Life Part 2/4 - The very beginning.

They haven’t figured it out yet. But 3.5 billion years ago, organic molecules grouped into a primitive cell, a unit that can reproduce itself. That’s how it all started.

It would be a chance event.

It is believed that it is possible that elementary organic substances were formed spontaneously. The necessary atoms were available (by the way, everywhere in the universe) and there was water so that the chemical processes could get going. It’s all about chemistry, that’s all it takes.

It naturally becomes more difficult to understand as those elementary organic substances begin to take on increasingly complex forms. In a laboratory, chemistry is then helped with, for example, targeted catalysts. Whether they were already present in the primordial soup remains the question.

For very large molecules, a step-by-step plan is needed, one can imitate that. Whether nature could do that at that time is uncertain. Other possible pathways to those macromolecules are not yet known. This step-by-step plan is known within a cell structure, but to be clear: there was no question of a cell at all. In any case, the necessary complex macromolecules have been created, gradually the way to a first cell structure was open.
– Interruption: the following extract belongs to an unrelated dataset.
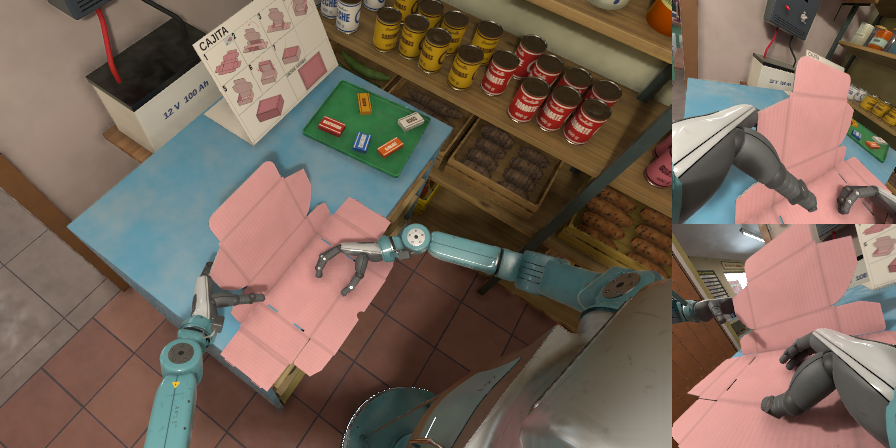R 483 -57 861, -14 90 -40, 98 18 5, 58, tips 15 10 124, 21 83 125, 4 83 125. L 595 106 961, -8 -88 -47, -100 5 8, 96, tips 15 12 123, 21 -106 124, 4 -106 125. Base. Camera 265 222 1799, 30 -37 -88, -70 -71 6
The emergence of the first cells.

A cell is a closed whole to begin with, so there must be a cell wall:

• If we look at a bubble, it seems simple. Some liquid soap and a hint of wind and the bubble is there. It is not very sturdy and, moreover, a quantity of air is enclosed in the bubble. In a cell, the intention is not to enclose a quantity of air, but the intention is to enclose a quantity of water. And then a soap membrane can not serve at all.
• So there had to be an appropriate cell membrane. It is now known that fatty substances (such as phospholipids) tend to stick together into a ball in which water is enclosed. Actually, those fatty substances in water do the same thing as the soapy substances do in air. So we can say that the first cells are a fact.
• A cell is therefore a closed whole. The safe inside is closed off from the unsafe outside by a cell wall. But there must be an interaction possible, this means that there must be gates in that cell wall (which can open and close) to guide waste products outside and to guide building materials inside. Those gate molecules are downright complicated and yet they are there. Everyone can imagine that it is simple to build a wall, but to make lockable gates in it requires some (accidental?) craftsmanship.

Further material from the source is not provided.